Она глядела. А дурной озноб все ходил по моей спине, по лицу. Я представила, как мать получила на меня ту серую, страшную бумажку. Я не раз их видела. Серая бумага, типографская строка, подстрочник-пояснение, что "ваш сын, муж, брат"… и дальше прописью: убит. О, русские люди! Даже в этом не смогли обойтись без казенщины..
Как же мать получила ту бумагу? Там ведь под строчкой нет соответственного обозначения… Я не понимала, что еще тараторит Валя. Я видела мать с этой бумажкой в руках… Мысли путались, мешались, в голове гудело, в груди жгло. Утешилась только: я ведь писала матери, все время писала. Она должна была получить мои письма..
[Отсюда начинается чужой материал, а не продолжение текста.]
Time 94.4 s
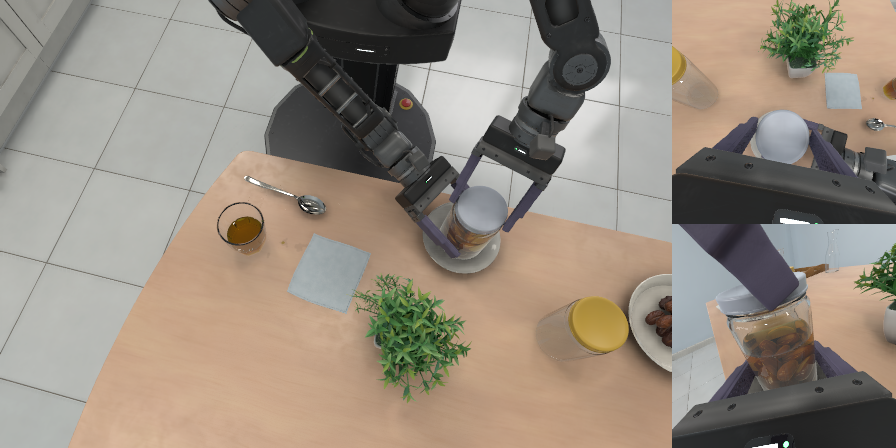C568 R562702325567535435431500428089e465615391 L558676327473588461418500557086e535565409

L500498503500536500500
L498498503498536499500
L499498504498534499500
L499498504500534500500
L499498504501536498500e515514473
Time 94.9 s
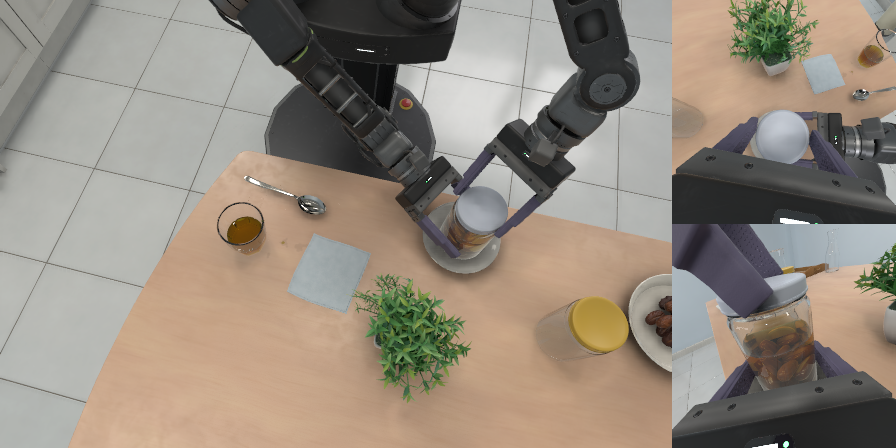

Валя все еще что-то наговаривала мне, пока совсем уж резко я не сказала ей:
- Брось! Я поеду на передовую. Я сестра - и должна быть там. Поняла ты? Должна!! - Видимо, я говорила с такой убежденностью, что Валя замолчала, только смотрела на меня как на безнадежно больную, сумасшедшую, вдруг объявившую себя непонятно кем, ну, допустим, той же Жанной д’Арк. Я же укрепилась в мысли, что теперь мне все равно, без отца, - что, если уже и без матери? Нет писем… Хотя я гнала эту мысль. Утешалась, может быть, мать в больнице, или шел слух, что письма под Сталинград специально задерживали, для конспирации. Нет у меня и Стрельцова, оборвана еще одна совсем какая-то внезапно вспыхнувшая да тут же и погасшая горькая надежда. Ничего нет. И эта мысль все дальше отталкивала меня от подруги, отгораживала, как будто уже навсегда. И Валя поняла - была чуткая, слишком даже чуткая..
Она замолчала. Потом сказала: надо идти оформляться по новому назначению. Кажется, ее брали в штаб армии - не знаю уж кем, она не сказала. Спросила, где я ночую, обещала даже помочь устроиться, найти и ушла. Я глядела ей вслед на ее плотную, статную фигуру - все так красиво сидело на ней, словно бы и шинель, и ушанка были модной женской одеждой. Стройно-полная нога в шелковом чулке мелькала в разрезе шинели. Вот Валя обернулась и помахала мне с ясной улыбкой. Она не умела надолго огорчаться. И, глядя на нее, уходящую от меня, я понимала: это совсем, расходятся наши дороги, уже с первых самостоятельных дней, там еще, в госпитале, клонившие в разные стороны. И может быть, еще резче, острее ощутила я, как жажду быть ТАМ, на передовой, в боях, где, может быть, ждали меня и голод, и холод, и пули, но растворилось бы мое одиночество, ставшее из-за потери этого моего Стрельцова еще более невыносимым. Может быть, на передовой я еще встречусь… Ведь бывает же чудо! А если и убьют, раз уж считали убитой, пусть, все равно..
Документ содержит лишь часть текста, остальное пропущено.